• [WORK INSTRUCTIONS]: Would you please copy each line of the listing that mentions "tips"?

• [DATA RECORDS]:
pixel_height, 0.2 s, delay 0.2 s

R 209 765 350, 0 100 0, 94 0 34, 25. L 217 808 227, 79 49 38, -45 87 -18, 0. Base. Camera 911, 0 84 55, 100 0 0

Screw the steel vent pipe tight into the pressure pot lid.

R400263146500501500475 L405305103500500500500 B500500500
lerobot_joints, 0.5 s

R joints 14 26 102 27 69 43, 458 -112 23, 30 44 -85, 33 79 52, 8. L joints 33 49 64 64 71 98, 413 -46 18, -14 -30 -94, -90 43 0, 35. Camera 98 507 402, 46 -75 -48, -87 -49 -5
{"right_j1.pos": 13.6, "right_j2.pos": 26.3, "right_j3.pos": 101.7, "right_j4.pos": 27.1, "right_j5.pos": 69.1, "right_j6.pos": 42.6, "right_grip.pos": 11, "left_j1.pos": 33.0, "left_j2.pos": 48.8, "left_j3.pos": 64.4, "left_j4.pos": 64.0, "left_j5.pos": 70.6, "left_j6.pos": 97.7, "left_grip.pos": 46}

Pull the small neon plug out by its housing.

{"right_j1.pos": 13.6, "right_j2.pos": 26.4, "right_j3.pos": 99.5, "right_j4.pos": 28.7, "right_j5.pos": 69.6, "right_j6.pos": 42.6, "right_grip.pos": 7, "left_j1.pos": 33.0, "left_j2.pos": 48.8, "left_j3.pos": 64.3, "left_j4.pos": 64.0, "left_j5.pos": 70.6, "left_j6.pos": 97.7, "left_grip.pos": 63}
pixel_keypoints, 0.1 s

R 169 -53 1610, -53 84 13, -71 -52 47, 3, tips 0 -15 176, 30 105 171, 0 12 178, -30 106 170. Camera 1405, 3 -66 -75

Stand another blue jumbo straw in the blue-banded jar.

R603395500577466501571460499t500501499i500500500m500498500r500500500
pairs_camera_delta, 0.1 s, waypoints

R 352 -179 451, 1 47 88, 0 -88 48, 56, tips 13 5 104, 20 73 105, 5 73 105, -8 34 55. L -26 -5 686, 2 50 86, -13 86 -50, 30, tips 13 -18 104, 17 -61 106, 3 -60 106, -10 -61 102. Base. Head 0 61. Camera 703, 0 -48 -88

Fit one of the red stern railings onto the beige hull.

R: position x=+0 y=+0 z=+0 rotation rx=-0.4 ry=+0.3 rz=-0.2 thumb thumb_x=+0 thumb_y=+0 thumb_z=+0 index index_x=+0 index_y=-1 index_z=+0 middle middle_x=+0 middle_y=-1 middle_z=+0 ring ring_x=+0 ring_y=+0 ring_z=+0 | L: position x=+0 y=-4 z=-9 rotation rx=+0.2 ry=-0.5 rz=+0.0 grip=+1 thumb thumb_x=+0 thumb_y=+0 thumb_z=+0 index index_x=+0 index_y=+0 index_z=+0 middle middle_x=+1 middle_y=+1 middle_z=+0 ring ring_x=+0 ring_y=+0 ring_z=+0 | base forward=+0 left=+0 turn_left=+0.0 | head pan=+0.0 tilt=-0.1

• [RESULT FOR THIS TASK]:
R 169 -53 1610, -53 84 13, -71 -52 47, 3, tips 0 -15 176, 30 105 171, 0 12 178, -30 106 170. Camera 1405, 3 -66 -75
R 352 -179 451, 1 47 88, 0 -88 48, 56, tips 13 5 104, 20 73 105, 5 73 105, -8 34 55. L -26 -5 686, 2 50 86, -13 86 -50, 30, tips 13 -18 104, 17 -61 106, 3 -60 106, -10 -61 102. Base. Head 0 61. Camera 703, 0 -48 -88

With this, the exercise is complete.